Su Manzoni si commuove. L’“Apologia” è di testa, la critica al Manzoni di Moravia è invece veemente. “Ho letto dieci volte i P.S. da ragazzo fra i 9 e i 16”, premette scrivendone a Citati per un consiglio, “e sempre mi hanno incantato, pagina per pagina”. I Millenni Einaudi si erano affidati a Moravia per presentare la lussuosa edizione del romanzo, con tavole di Guttuso, e “Alberto” lo aveva fatto infuriare. La stroncatura della stroncatura di Moravia di rilegge come un capolavoro di filologia. E di storiografia, trattandosi di mondi e personaggi del Sei-Ottocento e di un romanzo storico: “Noi amiamo anche il passato, e leggiamo talora nel passato più veramente che nel futuro. Una storia ci può appassionare e incitare più che un’utopia”. Con una schematizzazione del romanzo che ne fa il primo caso di narrazione degli umili, e di denuncia dei poteri - il fine Ingegnere non dice che Moravia ha fatto il compitino sulla traccia di Gramsci nei quaderni del carcere, fa lui il vero trascinano.
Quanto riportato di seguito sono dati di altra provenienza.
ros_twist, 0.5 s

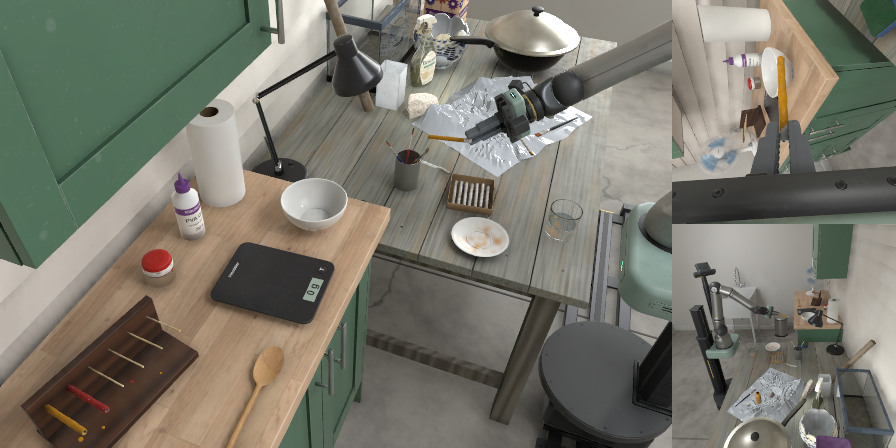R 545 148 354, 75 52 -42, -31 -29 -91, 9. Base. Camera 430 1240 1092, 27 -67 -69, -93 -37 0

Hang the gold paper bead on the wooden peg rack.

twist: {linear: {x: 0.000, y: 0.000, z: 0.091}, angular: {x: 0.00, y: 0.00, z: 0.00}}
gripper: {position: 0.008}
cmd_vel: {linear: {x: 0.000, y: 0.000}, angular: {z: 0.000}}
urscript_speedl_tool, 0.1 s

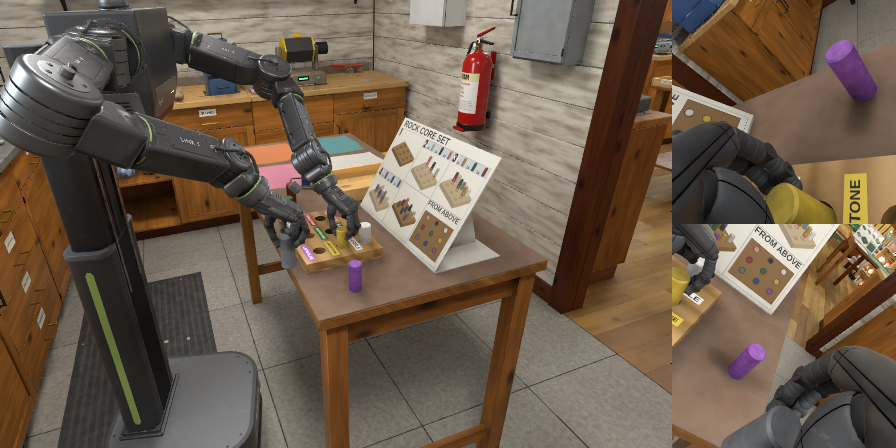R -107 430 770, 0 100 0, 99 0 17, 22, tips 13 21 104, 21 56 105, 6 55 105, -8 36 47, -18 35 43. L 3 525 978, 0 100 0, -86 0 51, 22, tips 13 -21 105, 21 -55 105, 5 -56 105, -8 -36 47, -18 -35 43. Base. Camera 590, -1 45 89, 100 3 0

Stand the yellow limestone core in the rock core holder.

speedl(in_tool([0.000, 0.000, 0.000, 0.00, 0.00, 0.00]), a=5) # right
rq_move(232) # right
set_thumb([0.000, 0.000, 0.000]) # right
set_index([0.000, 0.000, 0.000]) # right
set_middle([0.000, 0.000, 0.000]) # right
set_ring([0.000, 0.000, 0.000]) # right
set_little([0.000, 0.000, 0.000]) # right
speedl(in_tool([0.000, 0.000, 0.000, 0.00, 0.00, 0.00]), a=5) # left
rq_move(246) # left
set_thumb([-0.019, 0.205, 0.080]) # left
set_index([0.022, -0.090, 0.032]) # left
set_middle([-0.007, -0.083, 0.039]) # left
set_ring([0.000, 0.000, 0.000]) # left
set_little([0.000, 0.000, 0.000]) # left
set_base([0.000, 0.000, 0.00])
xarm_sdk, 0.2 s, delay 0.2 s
La chiusa è al “volemose bbene”, tirata sul pettegolezzo che tutti unisce, ma la tirata è ben polemica. Salvo beccare qua e là il Manzoni purista e poeta, il “futuro proprietario della villa di Brusuglio”.
Scritti da definire noti, perché tutti già pubblicati. Ma in epoche e su veicoli remoti. Riuniti insieme fanno una sorta di monumento. Non celebrativo, non è il Gadda a cavallo o il mezzobusto, ma un personaggio vivace, dagli interessi poliedrici, e sempre con qualche soddisfazione (curiosità) per il lettore: uno scrittore solido, con tutte le sue ansie e le ubbie. Più Gadda si conosce e più si irrobustisce.
Liliana Orlando, che cura la raccolta, ne facilita la lettura - e un po’ anche la rianima – con nutrienti note di contestualizzazione, lavorando sulla corrispondenza, le testimonianze, gli appunti, per lo più inediti. Una sottile tessitura imbastendo, senza parere, di fonti, rinvii, riferimenti, retropensieri dell’arguto incontenibile Ingegnere. 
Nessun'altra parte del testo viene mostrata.